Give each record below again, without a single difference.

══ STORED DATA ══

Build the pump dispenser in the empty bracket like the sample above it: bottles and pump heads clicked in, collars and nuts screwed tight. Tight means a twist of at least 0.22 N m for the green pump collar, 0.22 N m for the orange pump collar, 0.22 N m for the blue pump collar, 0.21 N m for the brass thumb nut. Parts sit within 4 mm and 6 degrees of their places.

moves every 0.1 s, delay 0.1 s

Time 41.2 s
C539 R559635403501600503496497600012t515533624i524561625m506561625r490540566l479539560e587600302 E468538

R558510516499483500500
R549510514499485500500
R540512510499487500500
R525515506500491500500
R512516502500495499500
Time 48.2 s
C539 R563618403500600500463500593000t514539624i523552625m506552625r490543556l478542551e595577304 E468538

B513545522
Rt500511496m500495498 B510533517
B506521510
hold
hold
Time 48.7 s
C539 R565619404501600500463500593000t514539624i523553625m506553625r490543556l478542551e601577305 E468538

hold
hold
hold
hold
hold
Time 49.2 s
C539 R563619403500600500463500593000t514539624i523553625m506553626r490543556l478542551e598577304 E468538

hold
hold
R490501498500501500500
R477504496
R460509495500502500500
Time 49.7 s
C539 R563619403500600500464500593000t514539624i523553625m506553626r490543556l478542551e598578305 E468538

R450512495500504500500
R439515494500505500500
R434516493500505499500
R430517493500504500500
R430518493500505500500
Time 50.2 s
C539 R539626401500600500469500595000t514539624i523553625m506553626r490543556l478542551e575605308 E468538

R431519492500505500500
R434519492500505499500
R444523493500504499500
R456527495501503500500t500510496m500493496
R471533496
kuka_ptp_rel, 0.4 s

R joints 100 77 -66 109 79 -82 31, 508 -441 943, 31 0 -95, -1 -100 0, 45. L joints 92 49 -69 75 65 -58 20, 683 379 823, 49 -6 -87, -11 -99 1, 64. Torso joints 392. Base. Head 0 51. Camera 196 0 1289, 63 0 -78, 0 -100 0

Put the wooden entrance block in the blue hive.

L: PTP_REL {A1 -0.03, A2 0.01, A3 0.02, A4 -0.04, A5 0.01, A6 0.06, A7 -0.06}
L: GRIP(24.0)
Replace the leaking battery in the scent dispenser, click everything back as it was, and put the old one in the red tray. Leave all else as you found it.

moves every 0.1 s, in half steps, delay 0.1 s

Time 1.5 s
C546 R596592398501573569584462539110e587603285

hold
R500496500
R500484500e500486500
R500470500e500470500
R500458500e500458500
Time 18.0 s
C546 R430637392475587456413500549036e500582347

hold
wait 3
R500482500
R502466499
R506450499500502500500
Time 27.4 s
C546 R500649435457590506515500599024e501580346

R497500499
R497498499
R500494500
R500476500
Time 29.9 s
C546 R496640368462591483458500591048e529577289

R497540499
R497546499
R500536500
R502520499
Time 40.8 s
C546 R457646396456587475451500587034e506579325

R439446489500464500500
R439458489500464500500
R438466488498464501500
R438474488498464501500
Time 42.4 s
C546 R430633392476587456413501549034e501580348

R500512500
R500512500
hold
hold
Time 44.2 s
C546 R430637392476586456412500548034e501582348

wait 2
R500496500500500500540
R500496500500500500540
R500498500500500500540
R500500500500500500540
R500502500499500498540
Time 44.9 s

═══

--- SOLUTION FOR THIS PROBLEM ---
Build the pump dispenser in the empty bracket like the sample above it: bottles and pump heads clicked in, collars and nuts screwed tight. Tight means a twist of at least 0.22 N m for the green pump collar, 0.22 N m for the orange pump collar, 0.22 N m for the blue pump collar, 0.21 N m for the brass thumb nut. Parts sit within 4 mm and 6 degrees of their places.

moves every 0.1 s, delay 0.1 s

Time 41.2 s
C539 R559635403501600503496497600012t515533624i524561625m506561625r490540566l479539560e587600302 E468538

R558510516499483500500
R549510514499485500500
R540512510499487500500
R525515506500491500500
R512516502500495499500
Time 48.2 s
C539 R563618403500600500463500593000t514539624i523552625m506552625r490543556l478542551e595577304 E468538

B513545522
Rt500511496m500495498 B510533517
B506521510
hold
hold
Time 48.7 s
C539 R565619404501600500463500593000t514539624i523553625m506553625r490543556l478542551e601577305 E468538

hold
hold
hold
hold
hold
Time 49.2 s
C539 R563619403500600500463500593000t514539624i523553625m506553626r490543556l478542551e598577304 E468538

hold
hold
R490501498500501500500
R477504496
R460509495500502500500
Time 49.7 s
C539 R563619403500600500464500593000t514539624i523553625m506553626r490543556l478542551e598578305 E468538

R450512495500504500500
R439515494500505500500
R434516493500505499500
R430517493500504500500
R430518493500505500500
Time 50.2 s
C539 R539626401500600500469500595000t514539624i523553625m506553626r490543556l478542551e575605308 E468538

R431519492500505500500
R434519492500505499500
R444523493500504499500
R456527495501503500500t500510496m500493496
R471533496
kuka_ptp_rel, 0.4 s

R joints 100 77 -66 109 79 -82 31, 508 -441 943, 31 0 -95, -1 -100 0, 45. L joints 92 49 -69 75 65 -58 20, 683 379 823, 49 -6 -87, -11 -99 1, 64. Torso joints 392. Base. Head 0 51. Camera 196 0 1289, 63 0 -78, 0 -100 0

Put the wooden entrance block in the blue hive.

L: PTP_REL {A1 -0.03, A2 0.01, A3 0.02, A4 -0.04, A5 0.01, A6 0.06, A7 -0.06}
L: GRIP(24.0)
Replace the leaking battery in the scent dispenser, click everything back as it was, and put the old one in the red tray. Leave all else as you found it.

moves every 0.1 s, in half steps, delay 0.1 s

Time 1.5 s
C546 R596592398501573569584462539110e587603285

hold
R500496500
R500484500e500486500
R500470500e500470500
R500458500e500458500
Time 18.0 s
C546 R430637392475587456413500549036e500582347

hold
wait 3
R500482500
R502466499
R506450499500502500500
Time 27.4 s
C546 R500649435457590506515500599024e501580346

R497500499
R497498499
R500494500
R500476500
Time 29.9 s
C546 R496640368462591483458500591048e529577289

R497540499
R497546499
R500536500
R502520499
Time 40.8 s
C546 R457646396456587475451500587034e506579325

R439446489500464500500
R439458489500464500500
R438466488498464501500
R438474488498464501500
Time 42.4 s
C546 R430633392476587456413501549034e501580348

R500512500
R500512500
hold
hold
Time 44.2 s
C546 R430637392476586456412500548034e501582348

wait 2
R500496500500500500540
R500496500500500500540
R500498500500500500540
R500500500500500500540
R500502500499500498540
Time 44.9 s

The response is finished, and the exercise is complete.